He put his coat on and sat back down at the desk. “I can build a fire,” I said. I stood. He didn’t look up. “I’ll build a fire,” I said. He never said I had to build a fire. His coat was lime green and puffy and hoodless.
I tore the cardboard and looked back to see if he was bothered by the sound of paper tearing. He kept typing. I looked back into the fire. The wood caught and suddenly I couldn’t look away. I stared into the light at the woodstove center, adding some old medical documents and a Cheez-It box. I tore an old shirt, and watched as a newspaper was engulfed. I could hear the keys on his laptop.
I fed the fire whatever it wanted to eat that night. I spoiled it with all the wood I had upstairs. Whatever, I thought. I’ll collect more tomorrow. You deserve it. I went through all of the kindling. I burned my old essays with red marks, my cereal boxes with their ingredients lists, my old checkbook and some socks. When I ran out of old stuff, I gathered my washcloths.
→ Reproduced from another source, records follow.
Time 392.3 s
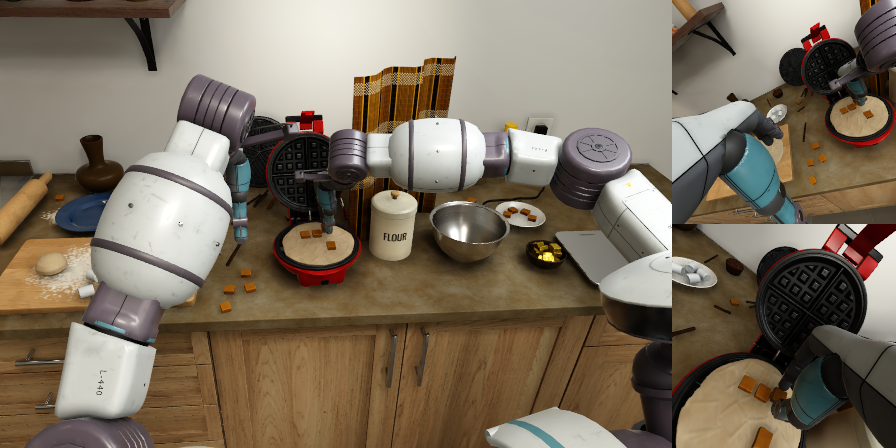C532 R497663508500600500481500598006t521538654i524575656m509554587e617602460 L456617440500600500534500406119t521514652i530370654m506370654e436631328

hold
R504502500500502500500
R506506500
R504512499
I burned my books, the shower curtain, my birth certificate, the clothes I was wearing. You deserve it all. Whatever you want tonight.
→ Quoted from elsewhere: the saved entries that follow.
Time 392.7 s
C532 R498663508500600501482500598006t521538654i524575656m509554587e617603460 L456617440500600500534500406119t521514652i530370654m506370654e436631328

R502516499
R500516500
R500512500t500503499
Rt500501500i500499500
He sat behind me and he sweat in his coat, but he was too focused on writing to notice how hot it was getting. I laid on the bed in the other corner of the room and curled up naked to a body pillow. My eyes got so heavy in the heat. I tried to keep them open to watch him. Is he still wearing his jacket, is he still wearing his jacket, is he still wearing his jacket. The question bled into my dreams. Is he still, is he still. The lime green surrounded by smoke. The clicking of the keys. My forehead sweating against the pillowcase. Whatever you want tonight. The coat, the color of Tinkerbell’s dress, the flames. I’ll collect more tomorrow.